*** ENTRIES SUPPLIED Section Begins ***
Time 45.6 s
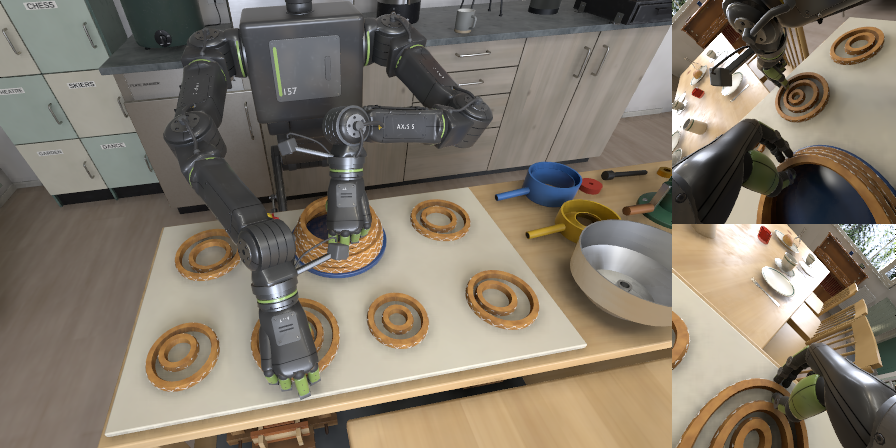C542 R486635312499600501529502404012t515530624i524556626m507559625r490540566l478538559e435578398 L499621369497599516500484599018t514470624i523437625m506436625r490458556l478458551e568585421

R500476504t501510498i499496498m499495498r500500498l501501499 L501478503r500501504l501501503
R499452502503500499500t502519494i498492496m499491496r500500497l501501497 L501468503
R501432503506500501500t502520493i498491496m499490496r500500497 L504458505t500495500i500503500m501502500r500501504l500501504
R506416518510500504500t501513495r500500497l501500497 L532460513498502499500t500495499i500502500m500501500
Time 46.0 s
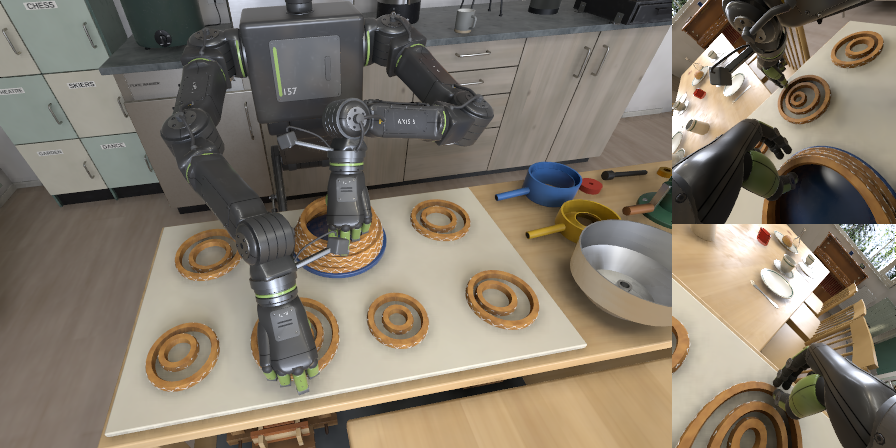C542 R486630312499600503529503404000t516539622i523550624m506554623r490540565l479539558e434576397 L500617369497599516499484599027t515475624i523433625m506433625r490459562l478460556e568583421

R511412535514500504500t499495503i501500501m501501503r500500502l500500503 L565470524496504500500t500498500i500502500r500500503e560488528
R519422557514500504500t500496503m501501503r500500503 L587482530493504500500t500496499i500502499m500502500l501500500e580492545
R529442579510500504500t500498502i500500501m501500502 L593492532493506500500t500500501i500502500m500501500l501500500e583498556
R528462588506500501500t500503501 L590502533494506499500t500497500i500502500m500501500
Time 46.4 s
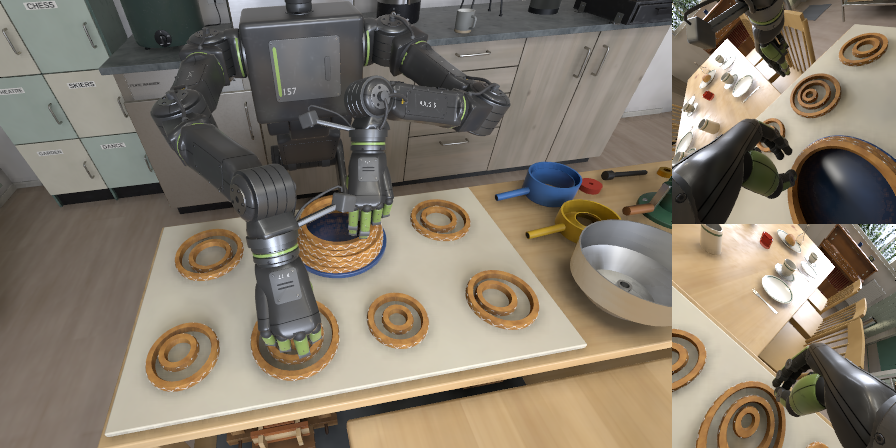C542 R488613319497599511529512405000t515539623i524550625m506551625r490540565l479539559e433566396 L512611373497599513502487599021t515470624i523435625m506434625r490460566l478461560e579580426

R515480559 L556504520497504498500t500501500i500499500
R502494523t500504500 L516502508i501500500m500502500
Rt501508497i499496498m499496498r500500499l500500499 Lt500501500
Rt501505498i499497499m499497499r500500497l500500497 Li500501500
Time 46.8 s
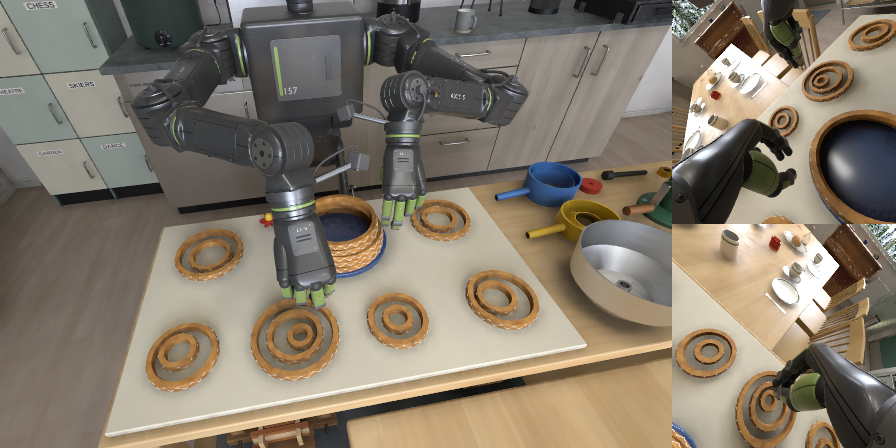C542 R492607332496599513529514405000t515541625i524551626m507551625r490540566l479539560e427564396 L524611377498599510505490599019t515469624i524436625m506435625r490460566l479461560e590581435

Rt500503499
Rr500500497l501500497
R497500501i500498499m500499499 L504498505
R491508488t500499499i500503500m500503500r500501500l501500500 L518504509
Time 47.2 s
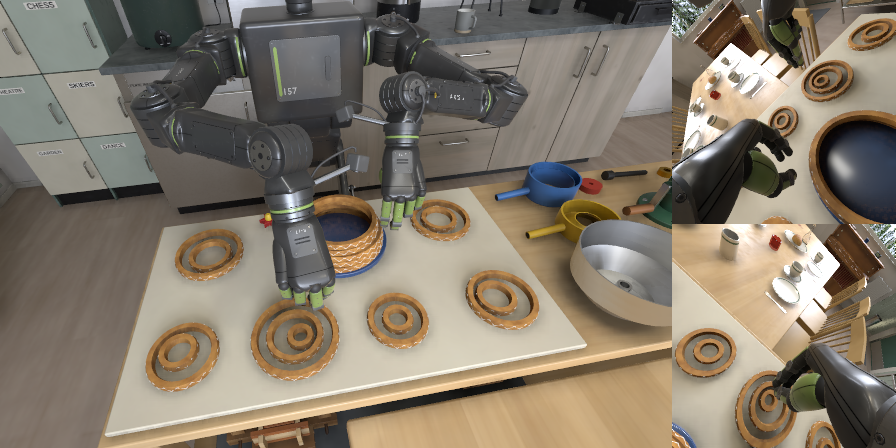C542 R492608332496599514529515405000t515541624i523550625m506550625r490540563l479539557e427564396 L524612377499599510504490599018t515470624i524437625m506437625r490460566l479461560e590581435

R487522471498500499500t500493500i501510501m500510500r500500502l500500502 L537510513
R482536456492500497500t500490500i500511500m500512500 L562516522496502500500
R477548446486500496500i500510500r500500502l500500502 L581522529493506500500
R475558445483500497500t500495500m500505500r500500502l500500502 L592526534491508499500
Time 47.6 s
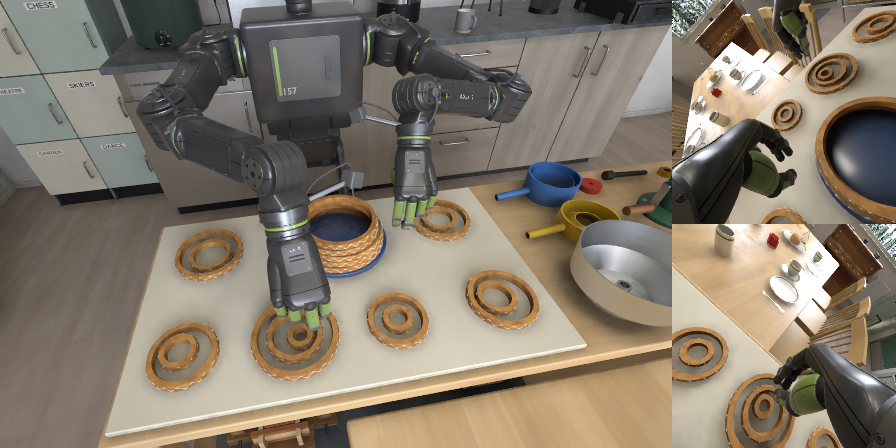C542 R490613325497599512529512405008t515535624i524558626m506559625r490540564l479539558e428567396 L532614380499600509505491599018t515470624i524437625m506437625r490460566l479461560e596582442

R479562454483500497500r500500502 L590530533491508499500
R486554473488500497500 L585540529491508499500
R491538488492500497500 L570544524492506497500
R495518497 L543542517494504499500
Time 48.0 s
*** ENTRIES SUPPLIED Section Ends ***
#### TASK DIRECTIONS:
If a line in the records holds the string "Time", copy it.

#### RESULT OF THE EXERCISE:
Time 45.6 s
Time 46.0 s
Time 46.4 s
Time 46.8 s
Time 47.2 s
Time 47.6 s
Time 48.0 s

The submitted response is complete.